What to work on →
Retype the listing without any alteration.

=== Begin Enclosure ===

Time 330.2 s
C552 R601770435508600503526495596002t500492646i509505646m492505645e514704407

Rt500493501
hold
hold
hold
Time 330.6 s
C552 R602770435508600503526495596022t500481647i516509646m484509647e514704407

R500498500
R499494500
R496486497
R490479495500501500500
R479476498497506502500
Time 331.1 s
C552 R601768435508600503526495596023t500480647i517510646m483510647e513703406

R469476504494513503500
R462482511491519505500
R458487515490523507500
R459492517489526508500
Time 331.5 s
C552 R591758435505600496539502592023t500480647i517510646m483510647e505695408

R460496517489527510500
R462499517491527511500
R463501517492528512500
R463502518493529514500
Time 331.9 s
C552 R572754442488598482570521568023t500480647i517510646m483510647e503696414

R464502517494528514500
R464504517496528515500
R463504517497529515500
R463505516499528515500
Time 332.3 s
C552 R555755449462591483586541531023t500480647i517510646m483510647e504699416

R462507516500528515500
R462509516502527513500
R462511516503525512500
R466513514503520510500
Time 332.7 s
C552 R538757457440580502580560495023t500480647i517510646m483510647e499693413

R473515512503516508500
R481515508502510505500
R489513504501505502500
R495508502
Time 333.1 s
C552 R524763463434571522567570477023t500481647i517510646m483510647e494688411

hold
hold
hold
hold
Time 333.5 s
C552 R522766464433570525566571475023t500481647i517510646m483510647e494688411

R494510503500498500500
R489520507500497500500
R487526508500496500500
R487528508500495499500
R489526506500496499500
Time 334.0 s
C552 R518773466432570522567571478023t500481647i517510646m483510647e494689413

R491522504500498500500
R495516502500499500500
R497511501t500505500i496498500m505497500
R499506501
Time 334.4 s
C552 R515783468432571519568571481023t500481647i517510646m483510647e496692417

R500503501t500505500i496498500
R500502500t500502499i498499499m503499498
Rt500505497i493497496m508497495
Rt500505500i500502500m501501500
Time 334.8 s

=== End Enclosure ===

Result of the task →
Time 330.2 s
C552 R601770435508600503526495596002t500492646i509505646m492505645e514704407

Rt500493501
hold
hold
hold
Time 330.6 s
C552 R602770435508600503526495596022t500481647i516509646m484509647e514704407

R500498500
R499494500
R496486497
R490479495500501500500
R479476498497506502500
Time 331.1 s
C552 R601768435508600503526495596023t500480647i517510646m483510647e513703406

R469476504494513503500
R462482511491519505500
R458487515490523507500
R459492517489526508500
Time 331.5 s
C552 R591758435505600496539502592023t500480647i517510646m483510647e505695408

R460496517489527510500
R462499517491527511500
R463501517492528512500
R463502518493529514500
Time 331.9 s
C552 R572754442488598482570521568023t500480647i517510646m483510647e503696414

R464502517494528514500
R464504517496528515500
R463504517497529515500
R463505516499528515500
Time 332.3 s
C552 R555755449462591483586541531023t500480647i517510646m483510647e504699416

R462507516500528515500
R462509516502527513500
R462511516503525512500
R466513514503520510500
Time 332.7 s
C552 R538757457440580502580560495023t500480647i517510646m483510647e499693413

R473515512503516508500
R481515508502510505500
R489513504501505502500
R495508502
Time 333.1 s
C552 R524763463434571522567570477023t500481647i517510646m483510647e494688411

hold
hold
hold
hold
Time 333.5 s
C552 R522766464433570525566571475023t500481647i517510646m483510647e494688411

R494510503500498500500
R489520507500497500500
R487526508500496500500
R487528508500495499500
R489526506500496499500
Time 334.0 s
C552 R518773466432570522567571478023t500481647i517510646m483510647e494689413

R491522504500498500500
R495516502500499500500
R497511501t500505500i496498500m505497500
R499506501
Time 334.4 s
C552 R515783468432571519568571481023t500481647i517510646m483510647e496692417

R500503501t500505500i496498500
R500502500t500502499i498499499m503499498
Rt500505497i493497496m508497495
Rt500505500i500502500m501501500
Time 334.8 s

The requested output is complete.